My activism changed after that. I stopped imploring people to drive more safely. Instead I strove to be an example. Now I know I am always doing what I believe, and if I don’t know enough about what I’m doing, I take the time to learn about it, to make sure I am making a choice I believe in.

That’s what the whole list has been—one long journey of learning how to think. How to brush aside other people’s ideas or assumptions about my life, about what the “normal” thing is to do, and pursuing instead the path I am called to.

Sometimes it’s still very hard. This path I’ve followed requires so much of me. Not only my time and energy and mind but also physical endurance and faith and more than anything, my heart. I have to go through life open, and un-numbed, to make this list work. Because you never know what strange surprise might help you check off a list item.

It’s been particularly hard these past two years to be like that—un-numbed. But I highly recommend it.

When you feel everything that comes your way—and I mean EVERYTHING—you get good at discerning what is for you and what isn’t. You choose what to focus on, and dedicate yourself to that…knowing you cannot work on all of the world’s problems, but at the very least, you can work on what you were put here to do.

Nine more items. Almost there.

Photo of the High Sierras Wilderness by sonjasaxe.com. When John Muir said, “The mountains are calling, and I must go,” it was THESE mountains.

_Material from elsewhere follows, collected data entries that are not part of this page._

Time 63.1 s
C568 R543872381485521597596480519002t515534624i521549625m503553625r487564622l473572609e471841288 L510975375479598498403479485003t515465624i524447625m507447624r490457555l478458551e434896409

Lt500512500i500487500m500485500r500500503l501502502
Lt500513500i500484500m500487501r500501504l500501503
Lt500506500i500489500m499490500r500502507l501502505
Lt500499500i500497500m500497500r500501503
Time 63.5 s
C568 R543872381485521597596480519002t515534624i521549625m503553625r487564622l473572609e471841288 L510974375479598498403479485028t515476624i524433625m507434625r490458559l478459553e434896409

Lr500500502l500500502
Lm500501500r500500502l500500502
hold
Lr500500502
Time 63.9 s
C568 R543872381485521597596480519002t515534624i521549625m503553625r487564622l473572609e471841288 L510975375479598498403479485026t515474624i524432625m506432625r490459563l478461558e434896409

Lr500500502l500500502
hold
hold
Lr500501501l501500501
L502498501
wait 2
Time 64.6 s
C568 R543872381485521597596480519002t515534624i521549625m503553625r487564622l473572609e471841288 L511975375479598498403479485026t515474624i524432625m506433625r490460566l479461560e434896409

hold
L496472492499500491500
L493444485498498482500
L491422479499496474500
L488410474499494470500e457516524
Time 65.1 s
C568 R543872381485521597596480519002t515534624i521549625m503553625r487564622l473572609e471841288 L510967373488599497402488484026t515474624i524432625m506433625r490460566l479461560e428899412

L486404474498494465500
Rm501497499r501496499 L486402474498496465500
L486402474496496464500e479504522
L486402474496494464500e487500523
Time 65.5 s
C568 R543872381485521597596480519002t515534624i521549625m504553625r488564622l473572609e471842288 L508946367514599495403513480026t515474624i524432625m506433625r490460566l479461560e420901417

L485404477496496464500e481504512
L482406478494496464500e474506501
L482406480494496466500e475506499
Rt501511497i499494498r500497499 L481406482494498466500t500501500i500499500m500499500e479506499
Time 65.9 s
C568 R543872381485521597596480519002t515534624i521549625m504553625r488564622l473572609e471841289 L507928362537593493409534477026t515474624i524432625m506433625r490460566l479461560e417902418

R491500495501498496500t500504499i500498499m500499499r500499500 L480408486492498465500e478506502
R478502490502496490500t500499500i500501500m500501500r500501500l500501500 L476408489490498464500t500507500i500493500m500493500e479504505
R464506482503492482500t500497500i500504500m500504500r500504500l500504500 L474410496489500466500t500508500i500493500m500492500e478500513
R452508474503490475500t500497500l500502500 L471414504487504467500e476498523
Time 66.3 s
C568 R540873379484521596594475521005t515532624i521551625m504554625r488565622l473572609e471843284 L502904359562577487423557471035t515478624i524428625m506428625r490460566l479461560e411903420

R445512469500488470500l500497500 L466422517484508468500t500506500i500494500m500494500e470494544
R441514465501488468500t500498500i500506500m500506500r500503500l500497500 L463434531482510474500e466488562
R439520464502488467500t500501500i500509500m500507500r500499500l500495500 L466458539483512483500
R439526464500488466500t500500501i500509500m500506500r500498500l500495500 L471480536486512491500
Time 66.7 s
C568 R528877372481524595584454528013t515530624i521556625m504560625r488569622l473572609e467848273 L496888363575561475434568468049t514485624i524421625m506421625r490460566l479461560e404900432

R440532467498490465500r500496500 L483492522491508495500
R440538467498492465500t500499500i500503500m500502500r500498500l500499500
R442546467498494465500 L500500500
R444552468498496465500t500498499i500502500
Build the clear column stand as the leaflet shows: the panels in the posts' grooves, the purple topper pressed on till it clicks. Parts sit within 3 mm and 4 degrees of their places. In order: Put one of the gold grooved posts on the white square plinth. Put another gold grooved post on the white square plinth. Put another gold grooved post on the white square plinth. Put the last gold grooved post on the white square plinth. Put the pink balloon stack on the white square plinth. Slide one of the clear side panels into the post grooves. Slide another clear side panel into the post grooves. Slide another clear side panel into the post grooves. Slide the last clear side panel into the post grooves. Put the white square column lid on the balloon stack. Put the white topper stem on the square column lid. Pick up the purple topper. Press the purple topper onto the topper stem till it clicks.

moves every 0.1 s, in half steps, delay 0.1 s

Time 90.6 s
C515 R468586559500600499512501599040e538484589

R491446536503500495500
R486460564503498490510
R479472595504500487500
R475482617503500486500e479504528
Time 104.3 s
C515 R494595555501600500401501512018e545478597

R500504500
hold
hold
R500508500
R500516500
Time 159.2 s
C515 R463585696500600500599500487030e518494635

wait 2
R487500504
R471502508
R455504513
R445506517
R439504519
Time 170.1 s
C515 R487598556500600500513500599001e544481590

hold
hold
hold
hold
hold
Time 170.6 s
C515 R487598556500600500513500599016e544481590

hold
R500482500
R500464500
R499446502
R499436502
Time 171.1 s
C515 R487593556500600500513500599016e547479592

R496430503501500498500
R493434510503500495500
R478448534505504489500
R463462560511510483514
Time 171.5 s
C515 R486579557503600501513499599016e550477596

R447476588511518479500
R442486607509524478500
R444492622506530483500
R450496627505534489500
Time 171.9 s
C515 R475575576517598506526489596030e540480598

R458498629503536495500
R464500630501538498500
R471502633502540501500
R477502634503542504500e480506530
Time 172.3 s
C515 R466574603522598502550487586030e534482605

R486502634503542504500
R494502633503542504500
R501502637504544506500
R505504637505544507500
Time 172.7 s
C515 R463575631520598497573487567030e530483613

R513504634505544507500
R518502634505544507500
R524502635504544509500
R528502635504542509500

In August, I have one aid station—a trip out to the High Sierras with my cousin who’s helping me “have five songs recorded” to climb the tallest mountain in the lower 48. It’s going to be epic, life-changing—and something I never would have done had I not decided to finish my father’s list.

It’s going to make me feel alive.

PS: I have so many other things going on that I forgot to mention—three new podcasts (see my Media page), a fundraiser for Girls on the Run for my Ironman that I’ll announce soon, and MY DAD’S BOOK!! I just put the finishing touches on copyediting the book of essays my dad wrote in 1978, “The Why Generation in a Why Not World,” the one Steven redesigned as my Christmas present. It will be available soon for purchase on Amazon, and all proceeds will go to a charitable fund I’m starting in my dad’s name (also a list item!). AND….I found a place to plant one of my apple trees in October. And oh boy, is it a good one….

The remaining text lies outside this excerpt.